Lanverio si trovava intrappolato in un luogo senza tempo, dove il passato, il presente e il futuro si confondevano. Ogni passo lo spingeva più lontano dalla sua epoca, mentre la rabbia per il destino dei suoi uomini pietrificati e l’odio per la strega consumavano il suo spirito.
Arrivò infine a una sala vasta e surreale, le cui pareti erano ricoperte di specchi scintillanti. In ognuno di essi si riflettevano visioni caotiche: battaglie, terre dimenticate e volti ormai indistinguibili. Al centro della sala svettava una clessidra gigantesca, con sabbia luminosa che fluiva incessantemente in un ciclo infinito. Incisa alla base, una scritta recitava:
“La calma è la chiave. Solo chi osserva vedrà la strada giusta.”
Lanverio, tuttavia, non era disposto ad aspettare. L’ira che lo tormentava, alimentata dall’impotenza, lo spinse a disprezzare quell’enigmatica iscrizione. Impugnando la spada, si avventò sugli specchi, uno dopo l’altro, fracassando le loro superfici. Ogni specchio distrutto rilasciava una scintilla di energia temporale, deformando la stanza e facendogli intuire che quegli oggetti erano più di semplici riflessi: erano portali verso altri luoghi e tempi.
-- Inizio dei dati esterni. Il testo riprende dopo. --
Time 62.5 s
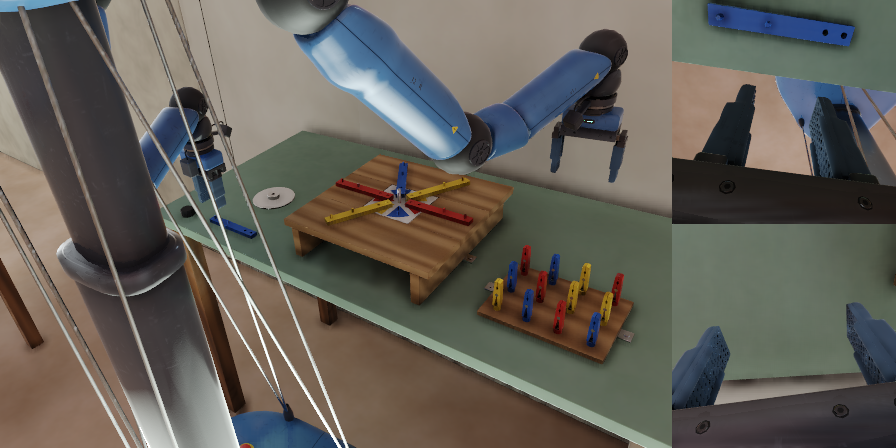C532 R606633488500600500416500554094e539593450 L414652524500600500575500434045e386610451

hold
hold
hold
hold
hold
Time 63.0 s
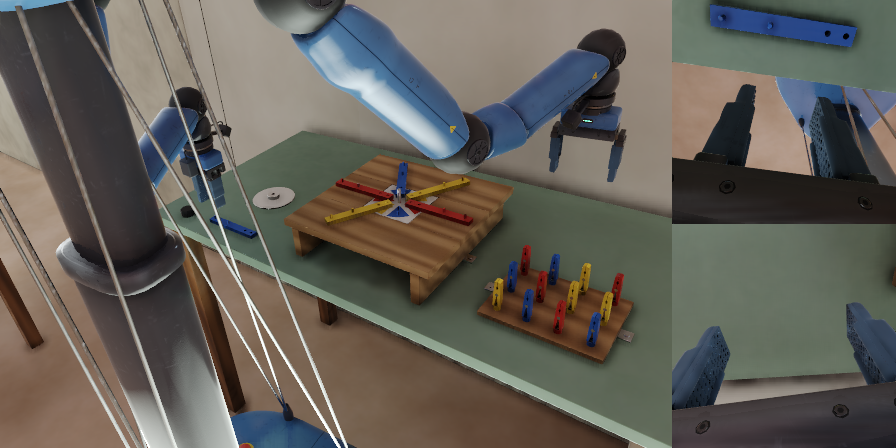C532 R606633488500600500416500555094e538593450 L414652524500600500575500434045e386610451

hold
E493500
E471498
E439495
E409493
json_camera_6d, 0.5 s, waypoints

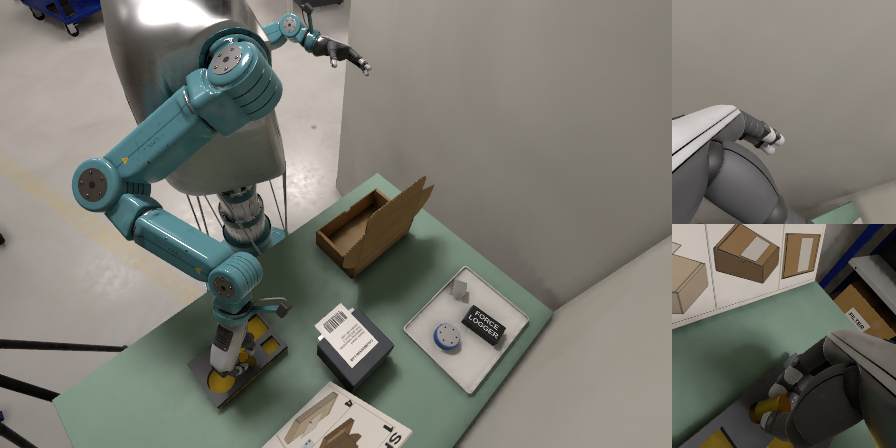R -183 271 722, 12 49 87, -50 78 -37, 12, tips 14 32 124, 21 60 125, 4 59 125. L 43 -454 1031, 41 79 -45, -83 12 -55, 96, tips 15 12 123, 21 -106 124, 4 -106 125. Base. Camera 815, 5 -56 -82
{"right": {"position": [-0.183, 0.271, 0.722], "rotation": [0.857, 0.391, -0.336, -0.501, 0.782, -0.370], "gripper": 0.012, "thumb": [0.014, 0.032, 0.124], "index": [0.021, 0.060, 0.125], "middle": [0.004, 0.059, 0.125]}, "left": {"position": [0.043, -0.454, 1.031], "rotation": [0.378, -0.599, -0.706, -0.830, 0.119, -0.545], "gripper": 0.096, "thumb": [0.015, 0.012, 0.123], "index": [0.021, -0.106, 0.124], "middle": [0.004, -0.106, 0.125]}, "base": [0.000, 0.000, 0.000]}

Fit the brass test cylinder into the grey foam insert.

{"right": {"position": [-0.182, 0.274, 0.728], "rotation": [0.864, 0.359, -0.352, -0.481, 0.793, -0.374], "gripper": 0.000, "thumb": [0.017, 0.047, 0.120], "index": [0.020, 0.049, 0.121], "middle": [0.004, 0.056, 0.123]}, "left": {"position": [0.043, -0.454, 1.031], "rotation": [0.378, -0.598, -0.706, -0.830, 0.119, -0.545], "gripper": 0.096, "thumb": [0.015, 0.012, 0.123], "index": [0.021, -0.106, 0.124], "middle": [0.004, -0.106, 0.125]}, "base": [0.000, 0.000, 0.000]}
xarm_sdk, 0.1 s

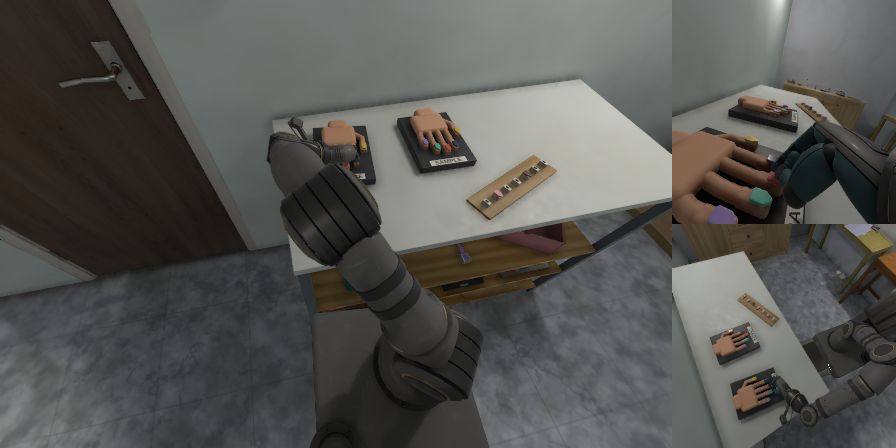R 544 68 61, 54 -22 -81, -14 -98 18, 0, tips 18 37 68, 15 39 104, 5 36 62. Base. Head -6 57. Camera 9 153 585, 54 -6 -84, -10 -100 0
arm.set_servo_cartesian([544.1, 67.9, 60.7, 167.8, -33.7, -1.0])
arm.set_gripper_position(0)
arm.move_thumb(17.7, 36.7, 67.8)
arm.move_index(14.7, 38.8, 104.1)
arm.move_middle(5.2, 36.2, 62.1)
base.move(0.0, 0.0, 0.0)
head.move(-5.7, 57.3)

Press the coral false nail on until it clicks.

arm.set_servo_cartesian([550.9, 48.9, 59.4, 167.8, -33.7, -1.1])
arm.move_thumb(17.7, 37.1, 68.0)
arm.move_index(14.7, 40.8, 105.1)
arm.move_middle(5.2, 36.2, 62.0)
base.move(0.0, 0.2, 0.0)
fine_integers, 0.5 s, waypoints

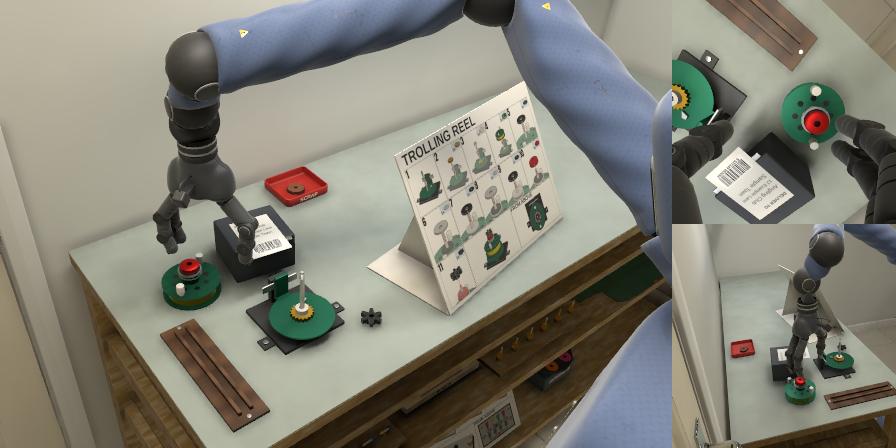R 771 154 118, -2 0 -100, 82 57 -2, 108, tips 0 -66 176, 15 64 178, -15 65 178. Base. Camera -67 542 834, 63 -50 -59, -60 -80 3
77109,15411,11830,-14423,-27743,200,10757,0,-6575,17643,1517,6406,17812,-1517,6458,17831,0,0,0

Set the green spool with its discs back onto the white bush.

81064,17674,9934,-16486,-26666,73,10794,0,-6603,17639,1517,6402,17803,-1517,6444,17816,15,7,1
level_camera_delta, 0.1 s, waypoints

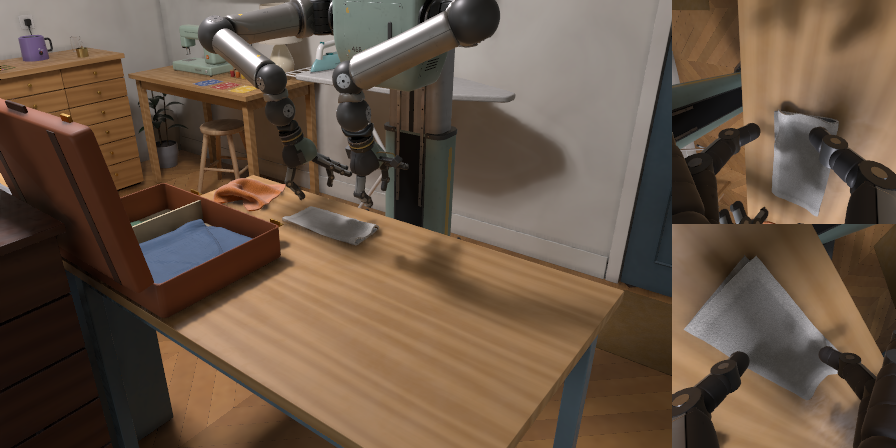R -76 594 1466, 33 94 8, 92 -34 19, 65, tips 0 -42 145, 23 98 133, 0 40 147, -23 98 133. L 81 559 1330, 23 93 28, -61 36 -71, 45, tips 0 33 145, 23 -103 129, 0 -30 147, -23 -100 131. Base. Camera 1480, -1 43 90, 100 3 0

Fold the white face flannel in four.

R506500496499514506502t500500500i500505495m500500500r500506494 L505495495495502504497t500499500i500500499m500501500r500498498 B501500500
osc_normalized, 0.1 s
Incapace di controllare la sua furia, continuò a distruggere gli specchi, ignorando che la soluzione era proprio davanti ai suoi occhi. Solo uno specchio rimase intatto, incastonato tra i frammenti di quelli infranti. In esso, Lanverio vide un’immagine chiara e familiare: una baita solitaria tra boschi innevati. La cornice di quel portale portava un’iscrizione che diceva:
“Ogni porta aperta è una strada persa, ogni porta chiusa un viaggio negato.”
Esitò per un istante, ma poi allungò la mano verso il riflesso. Una forza travolgente lo risucchiò nel portale, scaraventandolo lontano dalla sala degli specchi. Quando riaprì gli occhi, si ritrovò nella quiete di un paesaggio diverso. Intorno a lui, la Baita di San Gemolo, ai margini di Ganna, si ergeva tra i boschi spogli. Il tempo sembrava distorto: non vi erano segni evidenti se si trovasse in un lontano passato o in un futuro incerto.
Entrando nella baita, Lanverio notò simboli e rune incisi sulle pareti che brillavano debolmente. Su un antico manoscritto lasciato aperto, una frase criptica attirò la sua attenzione:
“Il tempo non è una linea, ma un intreccio. Solo la pazienza può trovare il filo giusto.”
La consapevolezza lo colpì come una lama: nella sua rabbia aveva distrutto quasi tutti i portali che potevano riportarlo al Lago di Ghirla e ai suoi uomini pietrificati. Aveva ignorato l’avvertimento e si era perso nel gioco della strega, che manipolava presente, passato e futuro per confonderlo.
Guardando fuori dalla finestra, Lanverio vide a sud-est un lago tra i rami spogli. Un’energia misteriosa emanava da quel luogo. Serrando la spada intrisa della forza del tempo, il guerriero si incamminò in un sentiero che aveva notato a ovest della badia, giurando di porre fine al dominio della strega, riconquistare il tempo giusto e salvare i suoi compagni.